Tasks with high computational requirements, such as tomographic or satellite image reconstruction, combinational problems or computer image recognition would benefit from the high computational capabilities at low price of the hardware devices used in videogame stations or the graphics processing units of personal computers.
This idea culminated in 2003, when Mark Harris, a PhD student at North Carolina University at Chapel Hill (www.unc.edu), now working for the multinational company NVidia, used the computational power offered by a graphics processing unit (GPU) of a personal computer to simulate and render real time images of the physical processes involved in the formation of clouds. Since then, the term GPGPU (General Purpose computing on Graphics Processing Units www.gpgpu.org ) was acquired for the use of graphic processing hardware in more general applications. Currently, this alternative use of the videogame stations and GPUs is being applied in collaborative projects such as Folding@Home (http://folding.stanford.edu).

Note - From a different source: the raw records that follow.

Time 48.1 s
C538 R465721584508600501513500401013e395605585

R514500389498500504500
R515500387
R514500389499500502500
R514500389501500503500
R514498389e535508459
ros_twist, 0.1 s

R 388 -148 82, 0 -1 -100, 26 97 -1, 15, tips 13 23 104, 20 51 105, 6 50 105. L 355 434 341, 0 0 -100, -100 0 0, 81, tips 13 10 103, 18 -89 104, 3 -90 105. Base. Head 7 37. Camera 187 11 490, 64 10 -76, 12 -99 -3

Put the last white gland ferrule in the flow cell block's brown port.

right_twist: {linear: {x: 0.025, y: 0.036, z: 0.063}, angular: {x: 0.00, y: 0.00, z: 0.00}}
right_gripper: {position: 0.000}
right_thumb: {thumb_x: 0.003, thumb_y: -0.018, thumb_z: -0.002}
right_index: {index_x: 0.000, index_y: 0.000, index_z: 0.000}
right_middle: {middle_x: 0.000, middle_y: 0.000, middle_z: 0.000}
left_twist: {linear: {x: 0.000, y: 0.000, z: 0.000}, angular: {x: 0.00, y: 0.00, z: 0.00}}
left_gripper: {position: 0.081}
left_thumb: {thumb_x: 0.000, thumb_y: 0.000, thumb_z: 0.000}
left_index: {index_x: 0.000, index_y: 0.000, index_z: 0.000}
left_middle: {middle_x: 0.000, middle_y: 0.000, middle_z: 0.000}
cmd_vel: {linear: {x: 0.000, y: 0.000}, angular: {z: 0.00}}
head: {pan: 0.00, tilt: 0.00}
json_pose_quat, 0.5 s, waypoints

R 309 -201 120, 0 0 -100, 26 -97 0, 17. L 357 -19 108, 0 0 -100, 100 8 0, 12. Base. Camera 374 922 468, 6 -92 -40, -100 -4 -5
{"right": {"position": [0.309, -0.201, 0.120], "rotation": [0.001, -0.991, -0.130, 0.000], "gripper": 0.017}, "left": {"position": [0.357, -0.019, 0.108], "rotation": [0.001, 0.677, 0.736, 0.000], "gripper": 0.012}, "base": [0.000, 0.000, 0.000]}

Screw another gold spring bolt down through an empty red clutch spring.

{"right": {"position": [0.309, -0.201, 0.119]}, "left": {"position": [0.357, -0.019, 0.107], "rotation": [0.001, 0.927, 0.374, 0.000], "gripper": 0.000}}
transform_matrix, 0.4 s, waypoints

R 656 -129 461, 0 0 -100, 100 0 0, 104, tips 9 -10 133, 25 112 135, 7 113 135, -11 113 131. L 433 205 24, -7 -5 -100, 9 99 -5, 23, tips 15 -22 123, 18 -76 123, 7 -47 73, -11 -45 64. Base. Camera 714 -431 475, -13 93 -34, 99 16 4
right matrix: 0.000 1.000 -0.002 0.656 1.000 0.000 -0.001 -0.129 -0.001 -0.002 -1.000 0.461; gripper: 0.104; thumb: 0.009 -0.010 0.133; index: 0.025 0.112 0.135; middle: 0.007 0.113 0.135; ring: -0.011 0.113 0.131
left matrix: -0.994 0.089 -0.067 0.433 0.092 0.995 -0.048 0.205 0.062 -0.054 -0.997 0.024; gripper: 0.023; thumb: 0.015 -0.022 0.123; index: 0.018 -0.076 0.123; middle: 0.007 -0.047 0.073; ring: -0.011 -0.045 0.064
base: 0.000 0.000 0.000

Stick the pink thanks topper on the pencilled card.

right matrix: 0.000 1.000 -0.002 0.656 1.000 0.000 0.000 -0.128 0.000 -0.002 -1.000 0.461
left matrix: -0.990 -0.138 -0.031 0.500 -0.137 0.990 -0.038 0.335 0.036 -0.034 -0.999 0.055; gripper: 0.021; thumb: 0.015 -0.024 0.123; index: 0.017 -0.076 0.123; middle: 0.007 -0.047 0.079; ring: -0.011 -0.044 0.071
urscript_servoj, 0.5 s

The present focus of the researchers of the High Performance Computation and Optimization Team (www.gavab.es/capo) part of the GAVAB group (www.gavab.es) at the Rey Juan Carlos University (www.urjc.es) the is project V-ATRAP. The objective of this project is to prove the benefits that this type of technology has to offer as a computing unit for new tasks such as visual recognition and tracing, both very useful applied to real-time video surveillance and offering of up to 14 times faster performances than the existing solution based on the traditional computers.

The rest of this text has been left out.